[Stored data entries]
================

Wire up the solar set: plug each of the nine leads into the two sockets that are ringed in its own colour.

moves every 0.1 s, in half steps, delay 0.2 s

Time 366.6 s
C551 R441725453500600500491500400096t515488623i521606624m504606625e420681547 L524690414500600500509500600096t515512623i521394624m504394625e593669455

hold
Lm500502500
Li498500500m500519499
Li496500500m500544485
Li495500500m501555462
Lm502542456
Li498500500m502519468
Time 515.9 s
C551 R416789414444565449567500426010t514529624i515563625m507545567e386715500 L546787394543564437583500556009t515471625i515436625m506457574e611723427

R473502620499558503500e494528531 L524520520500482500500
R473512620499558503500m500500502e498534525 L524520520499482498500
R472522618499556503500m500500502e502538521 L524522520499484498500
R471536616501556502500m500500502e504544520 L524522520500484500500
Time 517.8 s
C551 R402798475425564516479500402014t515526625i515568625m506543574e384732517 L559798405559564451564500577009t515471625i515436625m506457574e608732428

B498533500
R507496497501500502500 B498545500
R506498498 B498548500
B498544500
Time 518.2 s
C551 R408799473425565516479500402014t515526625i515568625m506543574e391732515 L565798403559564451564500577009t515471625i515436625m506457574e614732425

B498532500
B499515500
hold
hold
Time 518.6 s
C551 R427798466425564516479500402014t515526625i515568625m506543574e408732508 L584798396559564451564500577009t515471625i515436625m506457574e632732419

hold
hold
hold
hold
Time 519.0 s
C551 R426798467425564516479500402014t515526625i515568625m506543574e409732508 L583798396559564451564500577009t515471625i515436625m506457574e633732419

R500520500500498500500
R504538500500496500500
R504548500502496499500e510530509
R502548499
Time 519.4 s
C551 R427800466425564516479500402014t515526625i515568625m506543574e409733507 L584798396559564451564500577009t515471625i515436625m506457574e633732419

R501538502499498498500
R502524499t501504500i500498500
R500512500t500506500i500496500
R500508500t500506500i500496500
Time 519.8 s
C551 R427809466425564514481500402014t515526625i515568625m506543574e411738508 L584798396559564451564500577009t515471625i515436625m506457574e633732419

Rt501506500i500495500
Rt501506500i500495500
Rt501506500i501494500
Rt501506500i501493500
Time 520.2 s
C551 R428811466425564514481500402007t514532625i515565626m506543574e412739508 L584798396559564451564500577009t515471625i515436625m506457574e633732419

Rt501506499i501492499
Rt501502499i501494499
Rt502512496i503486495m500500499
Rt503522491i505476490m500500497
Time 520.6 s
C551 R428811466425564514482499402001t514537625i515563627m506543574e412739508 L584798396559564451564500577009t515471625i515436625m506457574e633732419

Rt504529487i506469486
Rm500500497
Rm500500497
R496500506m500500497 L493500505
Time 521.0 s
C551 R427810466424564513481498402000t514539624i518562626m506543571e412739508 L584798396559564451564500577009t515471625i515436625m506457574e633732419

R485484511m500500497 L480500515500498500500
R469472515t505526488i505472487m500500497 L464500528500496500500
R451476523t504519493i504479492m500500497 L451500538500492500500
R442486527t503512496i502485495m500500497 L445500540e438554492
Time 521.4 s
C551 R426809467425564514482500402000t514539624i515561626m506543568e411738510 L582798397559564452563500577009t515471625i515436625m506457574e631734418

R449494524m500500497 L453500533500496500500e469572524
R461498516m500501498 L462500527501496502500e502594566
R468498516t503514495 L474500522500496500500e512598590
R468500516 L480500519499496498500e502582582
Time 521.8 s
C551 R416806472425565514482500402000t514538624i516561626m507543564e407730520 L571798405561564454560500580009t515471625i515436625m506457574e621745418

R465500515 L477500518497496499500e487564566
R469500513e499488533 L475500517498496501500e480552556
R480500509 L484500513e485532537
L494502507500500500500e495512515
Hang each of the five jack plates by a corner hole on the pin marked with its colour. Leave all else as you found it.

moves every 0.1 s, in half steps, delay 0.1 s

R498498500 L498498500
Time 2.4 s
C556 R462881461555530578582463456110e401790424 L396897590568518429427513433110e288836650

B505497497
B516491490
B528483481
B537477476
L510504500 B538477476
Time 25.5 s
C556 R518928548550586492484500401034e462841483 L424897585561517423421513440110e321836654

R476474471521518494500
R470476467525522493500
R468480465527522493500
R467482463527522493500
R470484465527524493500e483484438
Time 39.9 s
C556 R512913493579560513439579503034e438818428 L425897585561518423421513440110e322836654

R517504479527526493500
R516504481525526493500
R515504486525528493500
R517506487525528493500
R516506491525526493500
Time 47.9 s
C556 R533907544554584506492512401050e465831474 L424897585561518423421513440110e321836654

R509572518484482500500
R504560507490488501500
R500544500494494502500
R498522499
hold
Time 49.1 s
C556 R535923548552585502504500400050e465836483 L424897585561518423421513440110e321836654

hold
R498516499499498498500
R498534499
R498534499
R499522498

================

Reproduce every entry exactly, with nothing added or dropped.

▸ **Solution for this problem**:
Wire up the solar set: plug each of the nine leads into the two sockets that are ringed in its own colour.

moves every 0.1 s, in half steps, delay 0.2 s

Time 366.6 s
C551 R441725453500600500491500400096t515488623i521606624m504606625e420681547 L524690414500600500509500600096t515512623i521394624m504394625e593669455

hold
Lm500502500
Li498500500m500519499
Li496500500m500544485
Li495500500m501555462
Lm502542456
Li498500500m502519468
Time 515.9 s
C551 R416789414444565449567500426010t514529624i515563625m507545567e386715500 L546787394543564437583500556009t515471625i515436625m506457574e611723427

R473502620499558503500e494528531 L524520520500482500500
R473512620499558503500m500500502e498534525 L524520520499482498500
R472522618499556503500m500500502e502538521 L524522520499484498500
R471536616501556502500m500500502e504544520 L524522520500484500500
Time 517.8 s
C551 R402798475425564516479500402014t515526625i515568625m506543574e384732517 L559798405559564451564500577009t515471625i515436625m506457574e608732428

B498533500
R507496497501500502500 B498545500
R506498498 B498548500
B498544500
Time 518.2 s
C551 R408799473425565516479500402014t515526625i515568625m506543574e391732515 L565798403559564451564500577009t515471625i515436625m506457574e614732425

B498532500
B499515500
hold
hold
Time 518.6 s
C551 R427798466425564516479500402014t515526625i515568625m506543574e408732508 L584798396559564451564500577009t515471625i515436625m506457574e632732419

hold
hold
hold
hold
Time 519.0 s
C551 R426798467425564516479500402014t515526625i515568625m506543574e409732508 L583798396559564451564500577009t515471625i515436625m506457574e633732419

R500520500500498500500
R504538500500496500500
R504548500502496499500e510530509
R502548499
Time 519.4 s
C551 R427800466425564516479500402014t515526625i515568625m506543574e409733507 L584798396559564451564500577009t515471625i515436625m506457574e633732419

R501538502499498498500
R502524499t501504500i500498500
R500512500t500506500i500496500
R500508500t500506500i500496500
Time 519.8 s
C551 R427809466425564514481500402014t515526625i515568625m506543574e411738508 L584798396559564451564500577009t515471625i515436625m506457574e633732419

Rt501506500i500495500
Rt501506500i500495500
Rt501506500i501494500
Rt501506500i501493500
Time 520.2 s
C551 R428811466425564514481500402007t514532625i515565626m506543574e412739508 L584798396559564451564500577009t515471625i515436625m506457574e633732419

Rt501506499i501492499
Rt501502499i501494499
Rt502512496i503486495m500500499
Rt503522491i505476490m500500497
Time 520.6 s
C551 R428811466425564514482499402001t514537625i515563627m506543574e412739508 L584798396559564451564500577009t515471625i515436625m506457574e633732419

Rt504529487i506469486
Rm500500497
Rm500500497
R496500506m500500497 L493500505
Time 521.0 s
C551 R427810466424564513481498402000t514539624i518562626m506543571e412739508 L584798396559564451564500577009t515471625i515436625m506457574e633732419

R485484511m500500497 L480500515500498500500
R469472515t505526488i505472487m500500497 L464500528500496500500
R451476523t504519493i504479492m500500497 L451500538500492500500
R442486527t503512496i502485495m500500497 L445500540e438554492
Time 521.4 s
C551 R426809467425564514482500402000t514539624i515561626m506543568e411738510 L582798397559564452563500577009t515471625i515436625m506457574e631734418

R449494524m500500497 L453500533500496500500e469572524
R461498516m500501498 L462500527501496502500e502594566
R468498516t503514495 L474500522500496500500e512598590
R468500516 L480500519499496498500e502582582
Time 521.8 s
C551 R416806472425565514482500402000t514538624i516561626m507543564e407730520 L571798405561564454560500580009t515471625i515436625m506457574e621745418

R465500515 L477500518497496499500e487564566
R469500513e499488533 L475500517498496501500e480552556
R480500509 L484500513e485532537
L494502507500500500500e495512515
Hang each of the five jack plates by a corner hole on the pin marked with its colour. Leave all else as you found it.

moves every 0.1 s, in half steps, delay 0.1 s

R498498500 L498498500
Time 2.4 s
C556 R462881461555530578582463456110e401790424 L396897590568518429427513433110e288836650

B505497497
B516491490
B528483481
B537477476
L510504500 B538477476
Time 25.5 s
C556 R518928548550586492484500401034e462841483 L424897585561517423421513440110e321836654

R476474471521518494500
R470476467525522493500
R468480465527522493500
R467482463527522493500
R470484465527524493500e483484438
Time 39.9 s
C556 R512913493579560513439579503034e438818428 L425897585561518423421513440110e322836654

R517504479527526493500
R516504481525526493500
R515504486525528493500
R517506487525528493500
R516506491525526493500
Time 47.9 s
C556 R533907544554584506492512401050e465831474 L424897585561518423421513440110e321836654

R509572518484482500500
R504560507490488501500
R500544500494494502500
R498522499
hold
Time 49.1 s
C556 R535923548552585502504500400050e465836483 L424897585561518423421513440110e321836654

hold
R498516499499498498500
R498534499
R498534499
R499522498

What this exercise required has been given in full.